As a nature documentary it is fascinating – you can almost hear Attenborough murmuring a commentary about the human two-year-old’s ability to eat its own body weight in earthworms – but to someone who is physically cautious it is worrying. For a moment I wonder if my anxiety is the result of corporate fear-mongering. The sanitary-industrial complex spends vast sums telling us that fatal microbes lurk everywhere; that we should wash our hands with ever more virulent chemical cocktails in case we catch plague from “dirty soap” that has touched the festering, pus-oozing sucking wounds we used to call “hands”. We know that this is hogwash, and that regular doses of dog gob and topsoil help build robust immune systems. And yet the sheer barbarism of the toddlers is jolting. Surely their nannies should be, you know, nannying them?

Then again, maybe they are. For a few years I had a nanny, a vast Xhosa woman called Priscilla. We would watch The A-Team together, and during those peculiarly ferocious but impotent fire fights, in which thousands of rounds were fired without hitting anything, she would shake her head and cluck, “These men, they are wasting their bullets.”

But it wasn’t just the A-Team who wasted their bullets. Any futile endeavour was a waste of bullets to Priscilla. In the end, I think, some of that philosophy, of preserving one’s psychic ammunition, rubbed off on me.
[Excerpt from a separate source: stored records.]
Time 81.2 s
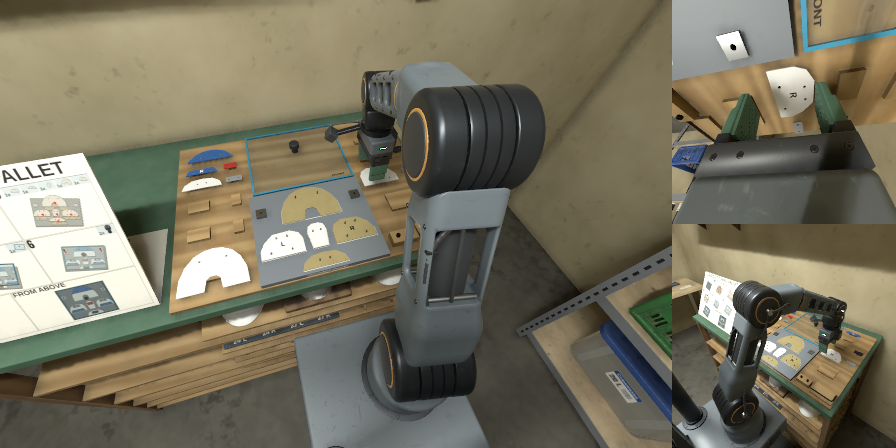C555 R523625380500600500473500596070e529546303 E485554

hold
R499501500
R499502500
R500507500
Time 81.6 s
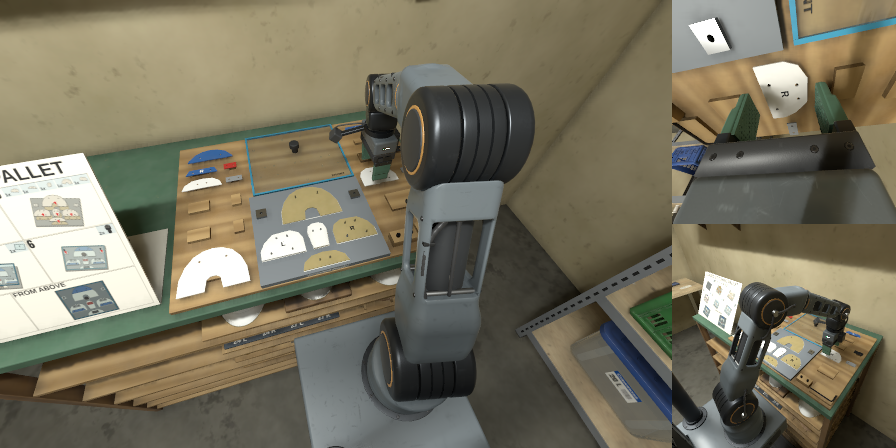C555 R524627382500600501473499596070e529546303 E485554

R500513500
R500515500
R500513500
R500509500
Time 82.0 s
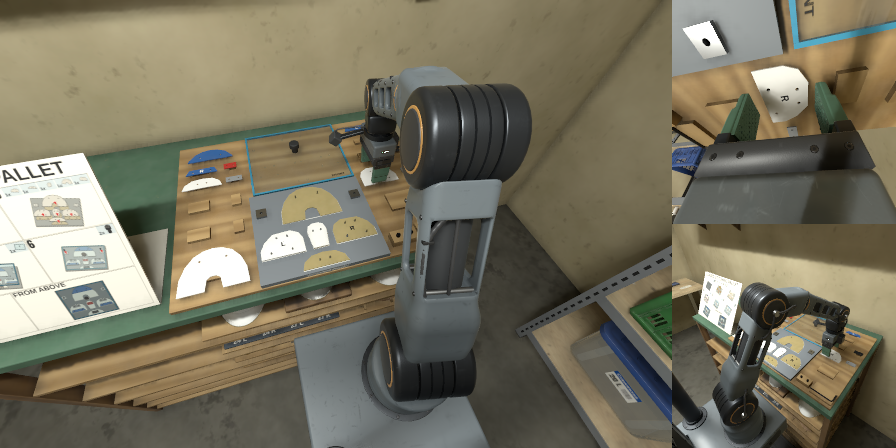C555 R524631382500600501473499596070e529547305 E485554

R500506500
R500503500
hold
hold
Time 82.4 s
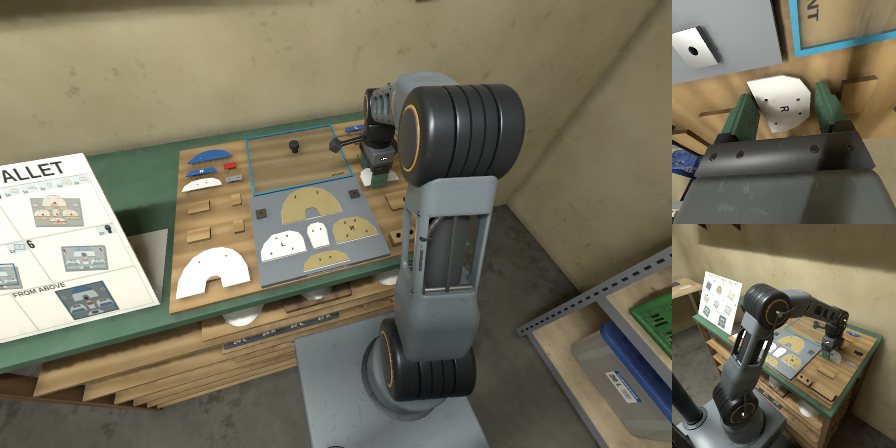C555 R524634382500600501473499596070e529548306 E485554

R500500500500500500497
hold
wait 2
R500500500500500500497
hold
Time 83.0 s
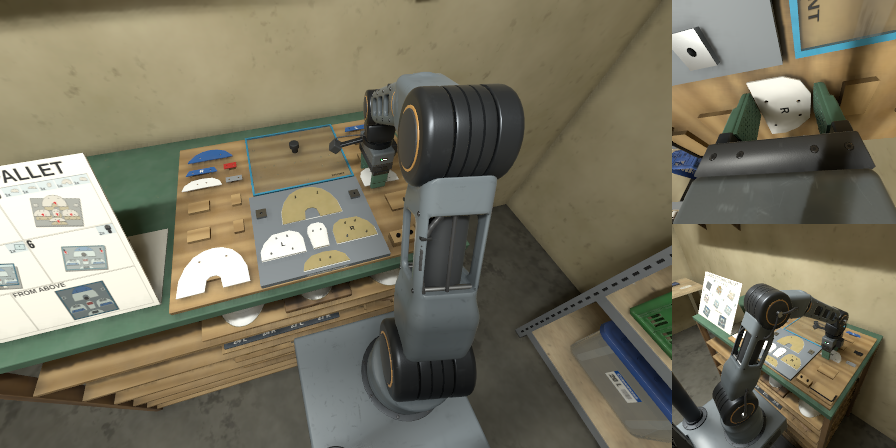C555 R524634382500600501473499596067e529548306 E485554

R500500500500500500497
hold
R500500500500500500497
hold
Looking at the feral toddlers in the park, I must consider that similar lessons are being learned here. They seem abandoned, but perhaps they are being taught not to waste their bullets on pointless anxieties. By being given as long a leash as Child Welfare allows, they are discovering that life is risk. More importantly, they are learning that they are trusted, and that they can therefore trust themselves. Before my alarmed eyes, they are growing a spine.
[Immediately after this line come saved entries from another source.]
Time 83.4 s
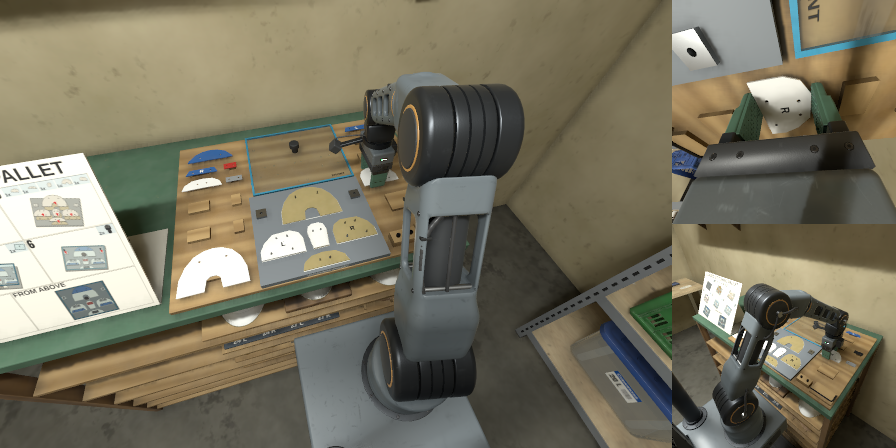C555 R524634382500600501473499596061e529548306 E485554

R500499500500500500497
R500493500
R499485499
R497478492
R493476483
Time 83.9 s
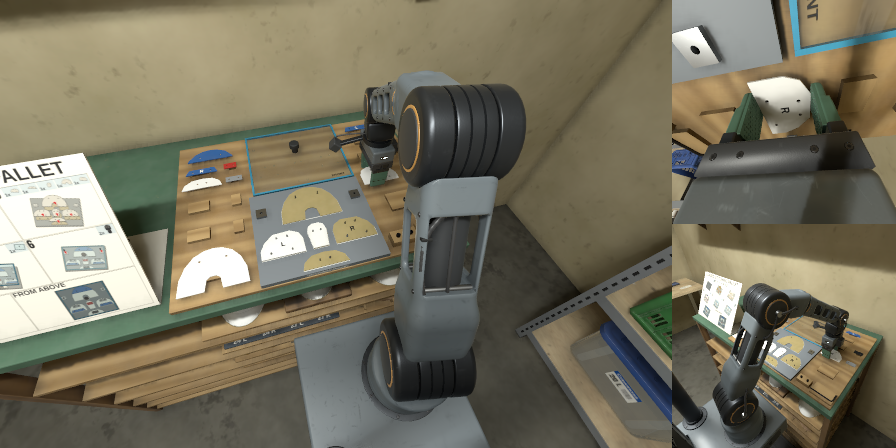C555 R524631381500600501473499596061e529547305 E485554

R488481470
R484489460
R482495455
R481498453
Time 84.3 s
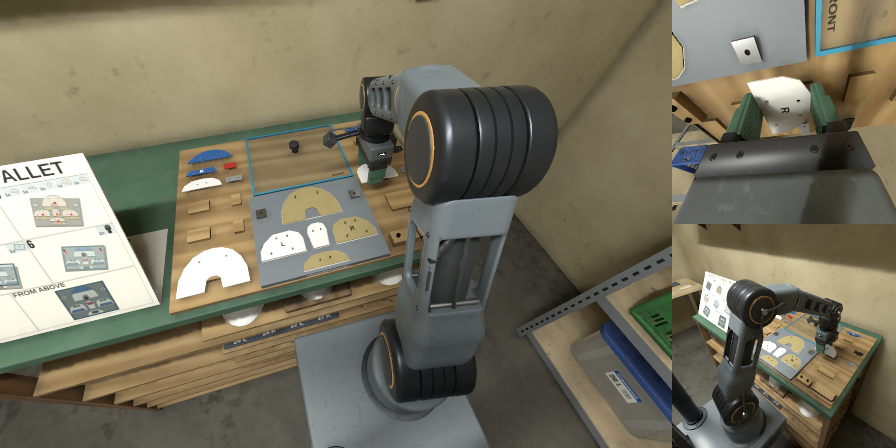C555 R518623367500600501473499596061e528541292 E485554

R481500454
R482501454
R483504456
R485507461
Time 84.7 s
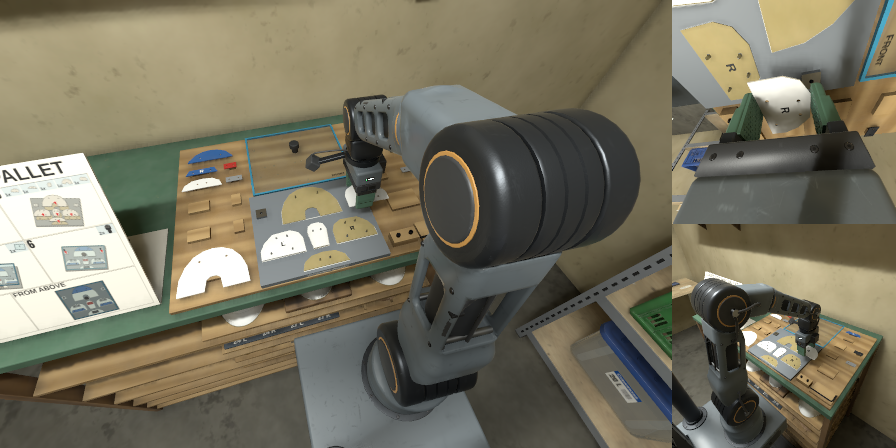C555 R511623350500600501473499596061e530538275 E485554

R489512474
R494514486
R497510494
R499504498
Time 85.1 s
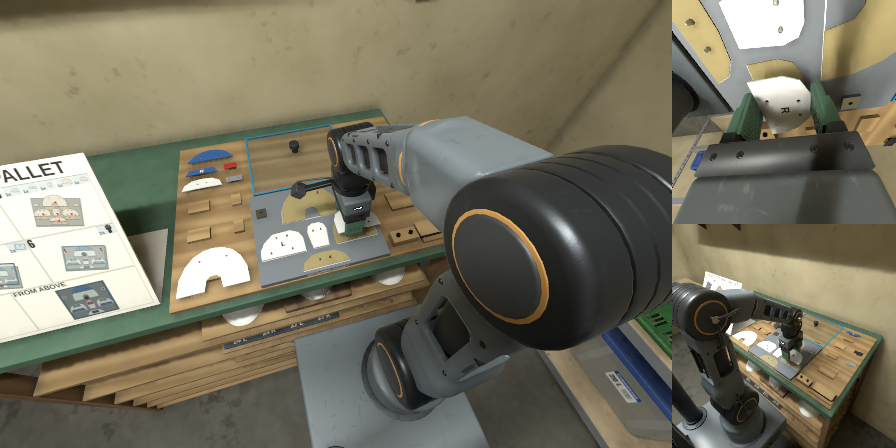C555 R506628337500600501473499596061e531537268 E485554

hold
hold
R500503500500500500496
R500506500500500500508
But my unease remains. It seems unjust that these children are learning lessons from women who should be raising their own children instead of leaving them in a township with an over-taxed grandmother. I also wonder: when the parents of these children go off to work in the morning, what do they imagine is about to happen? Do they picture a kind of antebellum idyll, with big black Mammy cooing over their honey-chile, hoping that the vast divide in personal freedoms can be ignored in a haze of nurturing? Do they have an inkling of this Lord of the Flies setup, and are secretly hoping that their township mother might inflict some of the tough love on their child that they themselves are too squeamish to offer? Or is it something in between, a complex relationship that fluctuates between guilt, gratitude, pragmatism and denial?
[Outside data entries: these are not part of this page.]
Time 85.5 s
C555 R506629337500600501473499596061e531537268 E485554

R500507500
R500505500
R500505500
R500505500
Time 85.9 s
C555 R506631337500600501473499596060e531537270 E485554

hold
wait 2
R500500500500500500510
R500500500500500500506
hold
Whatever the relationship is, it ends; and when it ends, it is left unresolved. We discuss the politics of employing poor black women to raise comfortable white children; we engage with the economics of it. But somehow the psychology of it, of having a second mother who is then sent away by one’s first mother, remains unspoken. Perhaps those who have had nannies don’t know how to talk about that strange vanishing in their pasts, because it was long ago and tinged with loss they don’t understand. I still remember how Priscilla smelled; of Vaseline and Zambuck, now and then of snuff. But I can’t remember why she left, or whether or not I told anyone that I was sad to see her go. For white children, that relationship ends in silence; but the sound of silence lingers on for years.

The toddlers in the shrubbery are being infected with life but also imbued with a sense of belonging to an African mother, to an African whole. When they go home they will be scrubbed and disinfected. It would be nice if some of the soil remained inside them.